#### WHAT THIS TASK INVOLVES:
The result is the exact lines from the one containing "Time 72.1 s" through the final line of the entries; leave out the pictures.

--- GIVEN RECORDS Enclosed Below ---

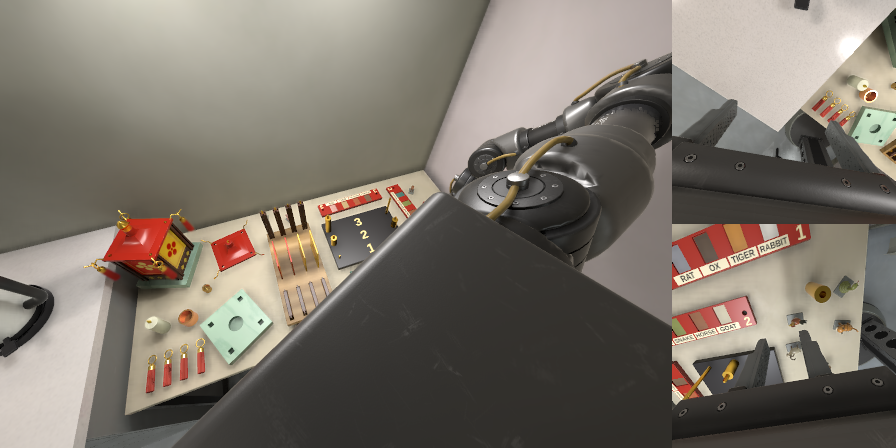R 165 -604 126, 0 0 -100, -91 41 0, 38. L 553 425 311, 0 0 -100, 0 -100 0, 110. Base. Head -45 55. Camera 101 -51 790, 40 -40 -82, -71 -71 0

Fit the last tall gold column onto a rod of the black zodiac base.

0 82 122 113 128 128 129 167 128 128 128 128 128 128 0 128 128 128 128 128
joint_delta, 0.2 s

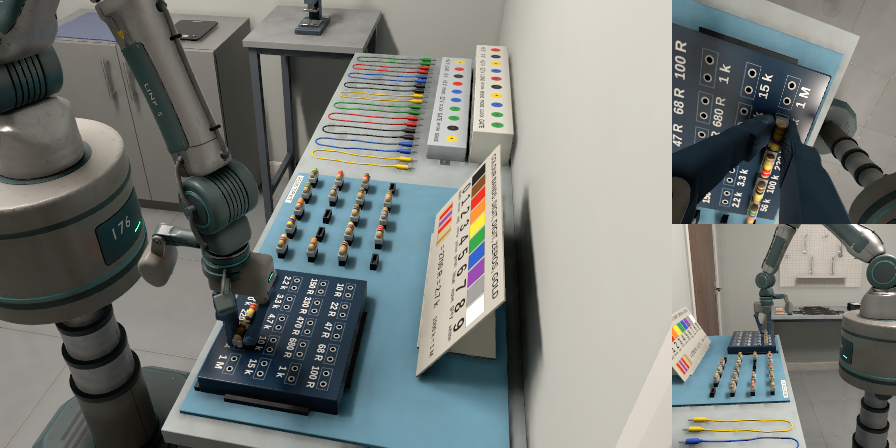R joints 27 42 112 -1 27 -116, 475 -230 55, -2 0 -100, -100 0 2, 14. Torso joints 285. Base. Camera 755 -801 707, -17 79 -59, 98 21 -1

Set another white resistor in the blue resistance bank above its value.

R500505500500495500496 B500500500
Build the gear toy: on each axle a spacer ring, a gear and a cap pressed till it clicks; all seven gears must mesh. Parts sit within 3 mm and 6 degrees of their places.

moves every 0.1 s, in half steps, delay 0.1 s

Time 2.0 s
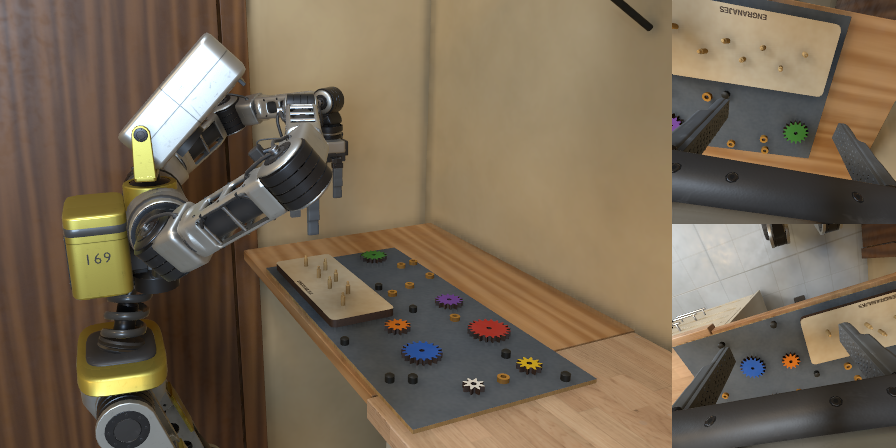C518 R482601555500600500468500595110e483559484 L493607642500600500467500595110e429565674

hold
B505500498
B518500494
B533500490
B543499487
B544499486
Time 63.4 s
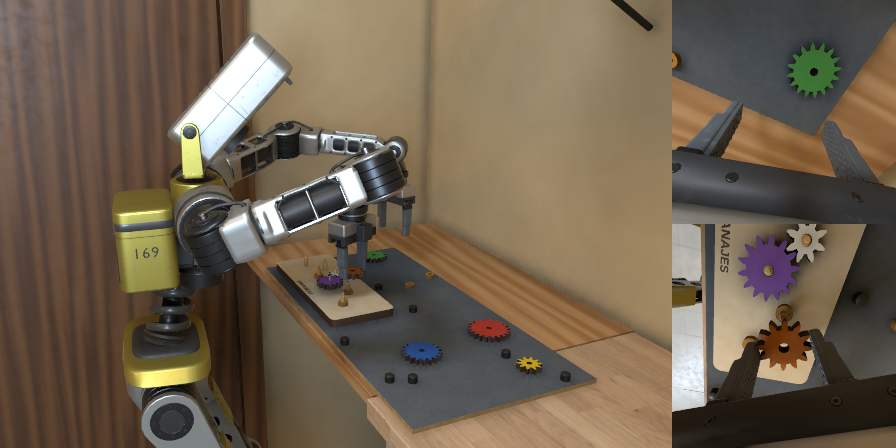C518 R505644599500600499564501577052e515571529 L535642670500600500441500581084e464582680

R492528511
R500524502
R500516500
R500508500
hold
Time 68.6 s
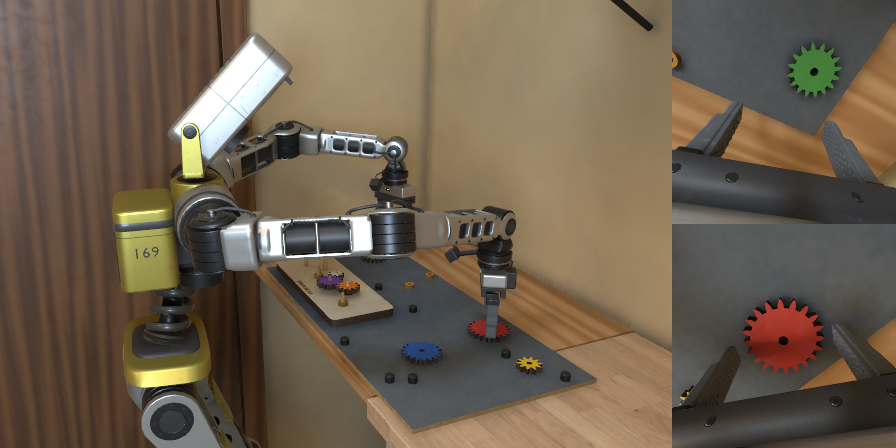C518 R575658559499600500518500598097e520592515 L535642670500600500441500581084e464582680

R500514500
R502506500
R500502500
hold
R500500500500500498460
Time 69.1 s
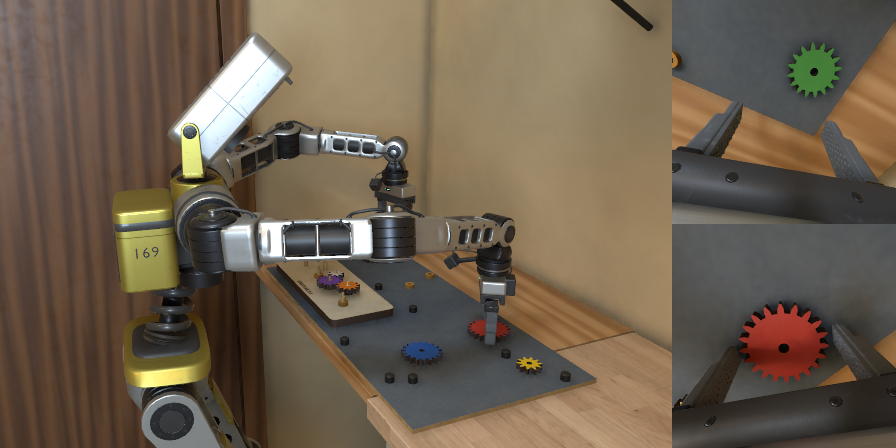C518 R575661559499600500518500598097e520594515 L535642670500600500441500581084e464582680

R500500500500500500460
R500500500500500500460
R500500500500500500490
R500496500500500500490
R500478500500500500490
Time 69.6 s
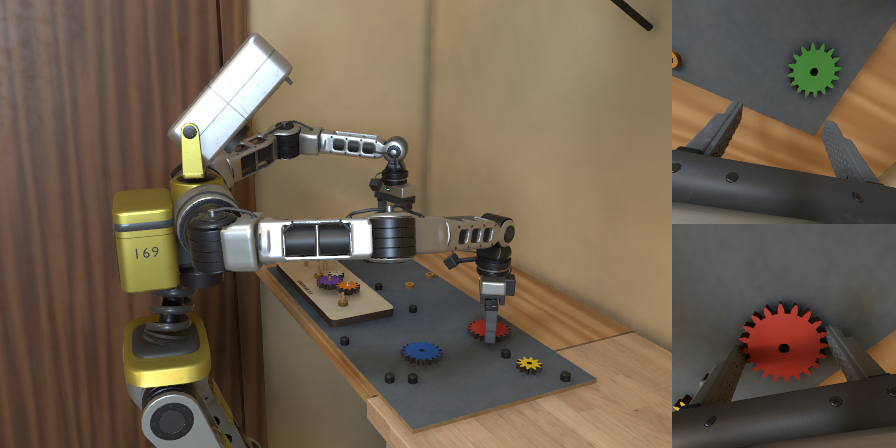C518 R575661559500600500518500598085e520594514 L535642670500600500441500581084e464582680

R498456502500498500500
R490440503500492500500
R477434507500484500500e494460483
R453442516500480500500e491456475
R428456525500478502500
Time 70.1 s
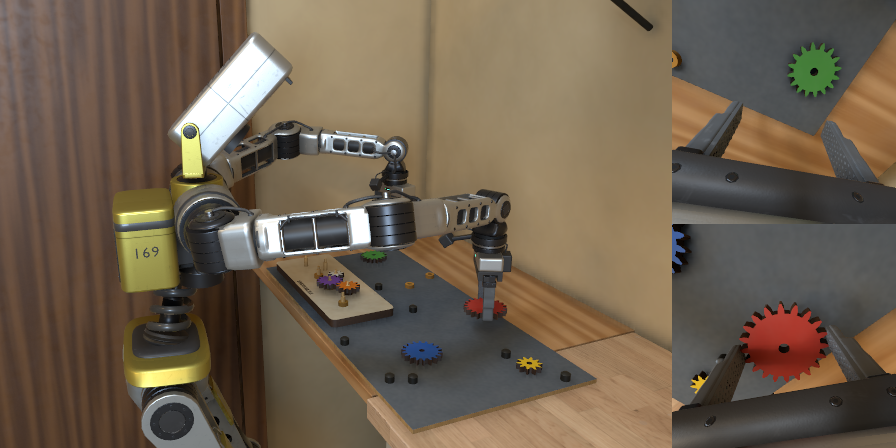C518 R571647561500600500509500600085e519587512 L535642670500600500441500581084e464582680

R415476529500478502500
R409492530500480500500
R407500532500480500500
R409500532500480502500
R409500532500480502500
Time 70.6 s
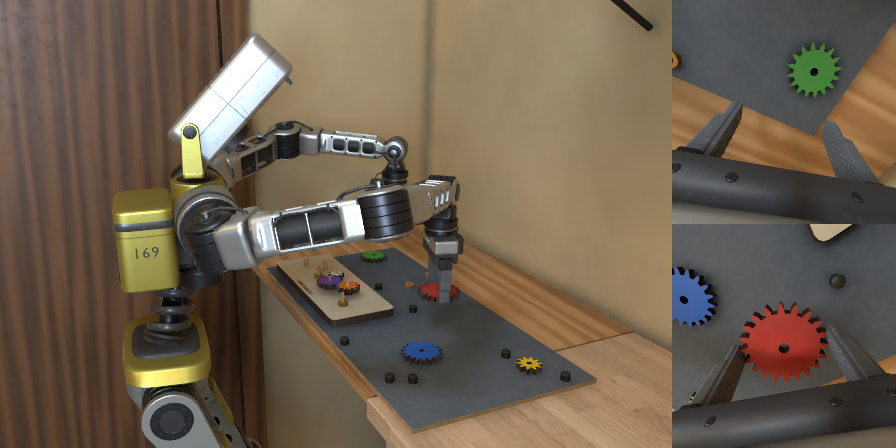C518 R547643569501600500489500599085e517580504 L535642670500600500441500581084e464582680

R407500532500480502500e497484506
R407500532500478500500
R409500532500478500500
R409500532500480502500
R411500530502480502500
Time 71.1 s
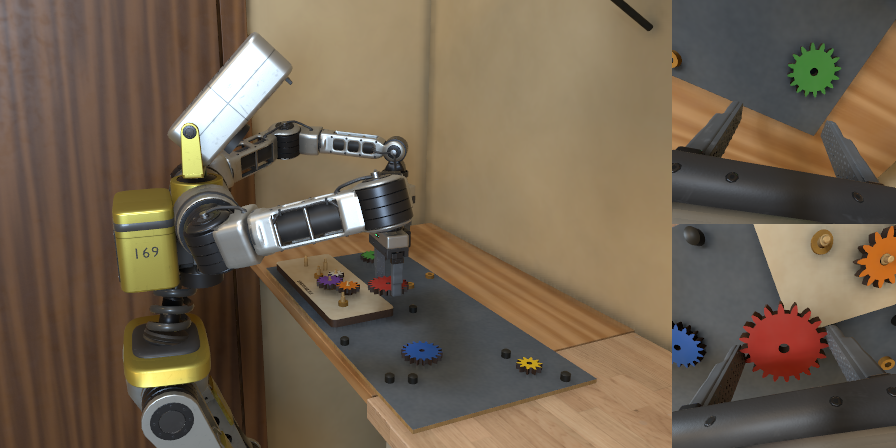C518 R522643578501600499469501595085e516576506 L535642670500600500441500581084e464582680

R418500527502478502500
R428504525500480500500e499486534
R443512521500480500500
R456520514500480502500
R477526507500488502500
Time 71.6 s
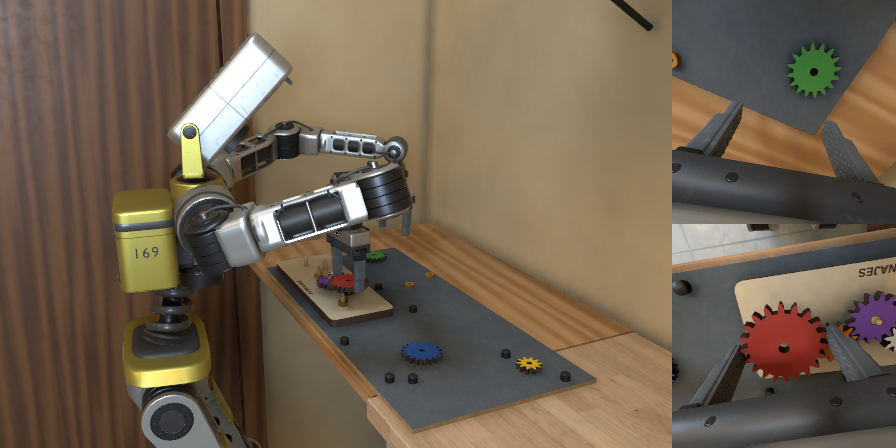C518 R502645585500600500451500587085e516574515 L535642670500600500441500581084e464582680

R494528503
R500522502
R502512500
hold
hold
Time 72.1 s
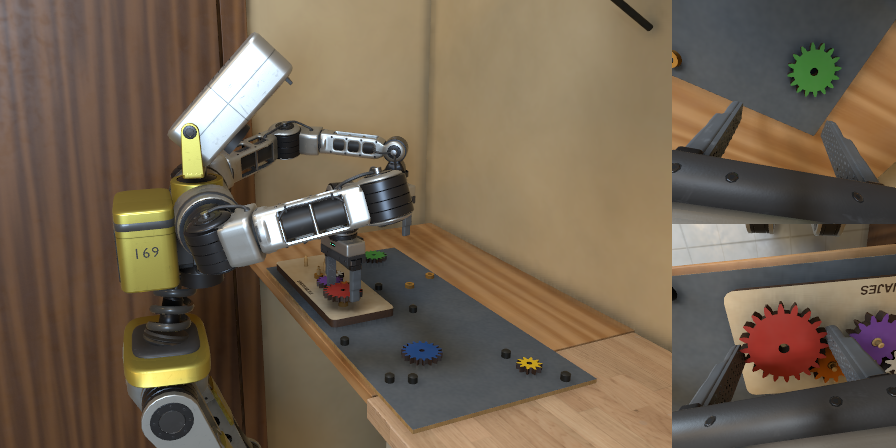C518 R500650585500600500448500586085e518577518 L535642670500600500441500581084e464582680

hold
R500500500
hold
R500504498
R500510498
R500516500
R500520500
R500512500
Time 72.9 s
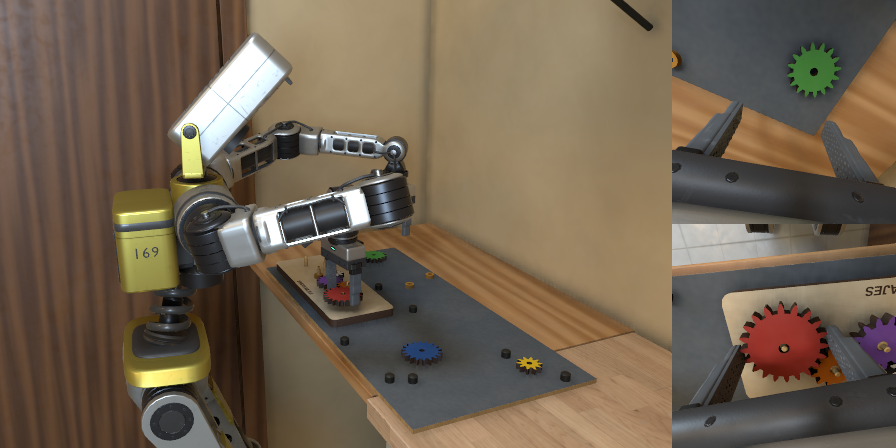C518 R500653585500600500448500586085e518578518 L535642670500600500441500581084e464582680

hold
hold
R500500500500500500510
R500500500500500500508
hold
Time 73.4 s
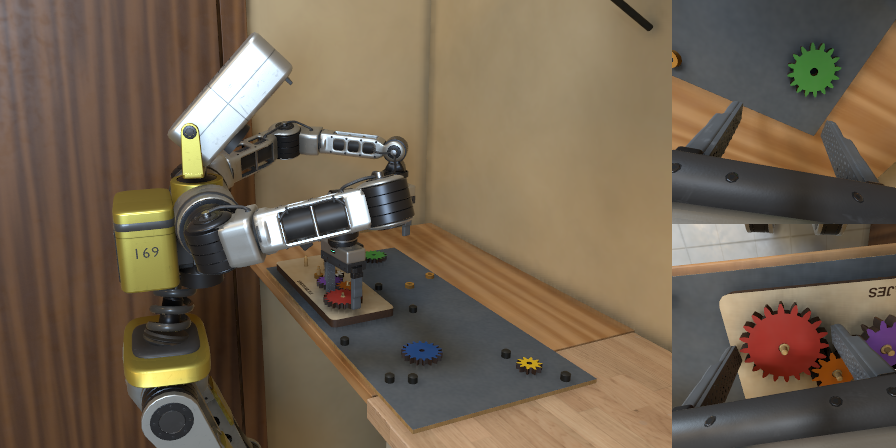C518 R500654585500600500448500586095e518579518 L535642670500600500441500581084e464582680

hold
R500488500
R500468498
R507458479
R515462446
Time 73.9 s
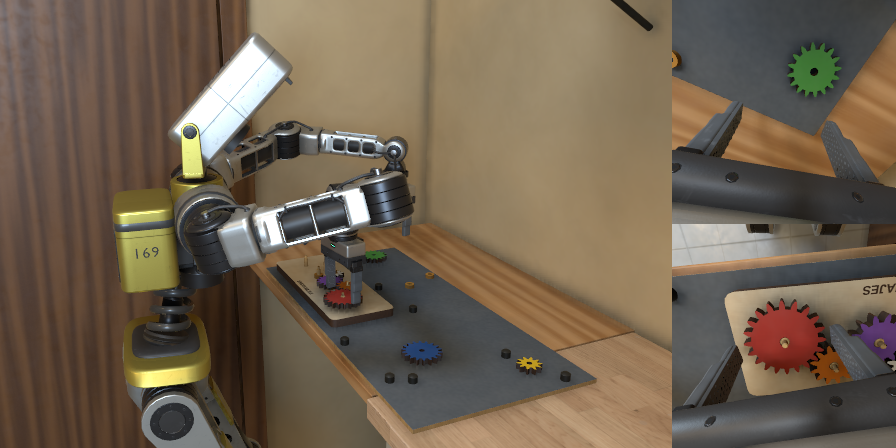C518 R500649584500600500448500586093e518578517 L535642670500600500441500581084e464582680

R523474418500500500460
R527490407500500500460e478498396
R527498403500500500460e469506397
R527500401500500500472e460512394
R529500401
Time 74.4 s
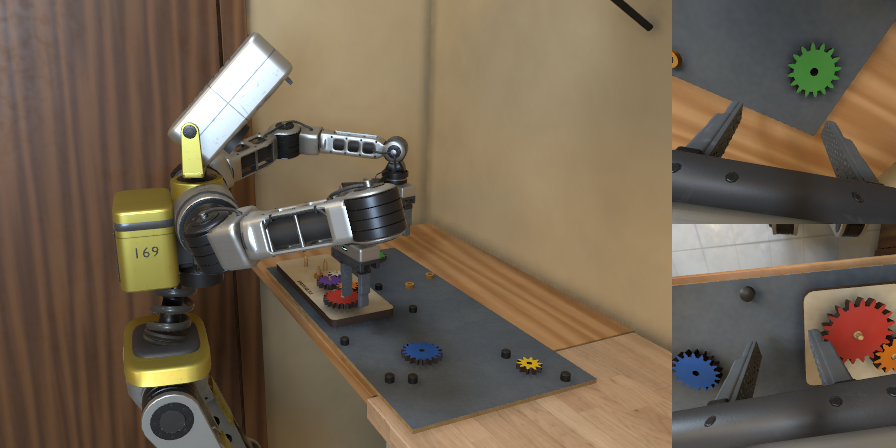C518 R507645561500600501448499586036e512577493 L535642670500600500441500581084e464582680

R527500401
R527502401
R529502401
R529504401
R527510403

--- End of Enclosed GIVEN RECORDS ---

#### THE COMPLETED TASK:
Time 72.1 s
C518 R500650585500600500448500586085e518577518 L535642670500600500441500581084e464582680

hold
R500500500
hold
R500504498
R500510498
R500516500
R500520500
R500512500
Time 72.9 s
C518 R500653585500600500448500586085e518578518 L535642670500600500441500581084e464582680

hold
hold
R500500500500500500510
R500500500500500500508
hold
Time 73.4 s
C518 R500654585500600500448500586095e518579518 L535642670500600500441500581084e464582680

hold
R500488500
R500468498
R507458479
R515462446
Time 73.9 s
C518 R500649584500600500448500586093e518578517 L535642670500600500441500581084e464582680

R523474418500500500460
R527490407500500500460e478498396
R527498403500500500460e469506397
R527500401500500500472e460512394
R529500401
Time 74.4 s
C518 R507645561500600501448499586036e512577493 L535642670500600500441500581084e464582680

R527500401
R527502401
R529502401
R529504401
R527510403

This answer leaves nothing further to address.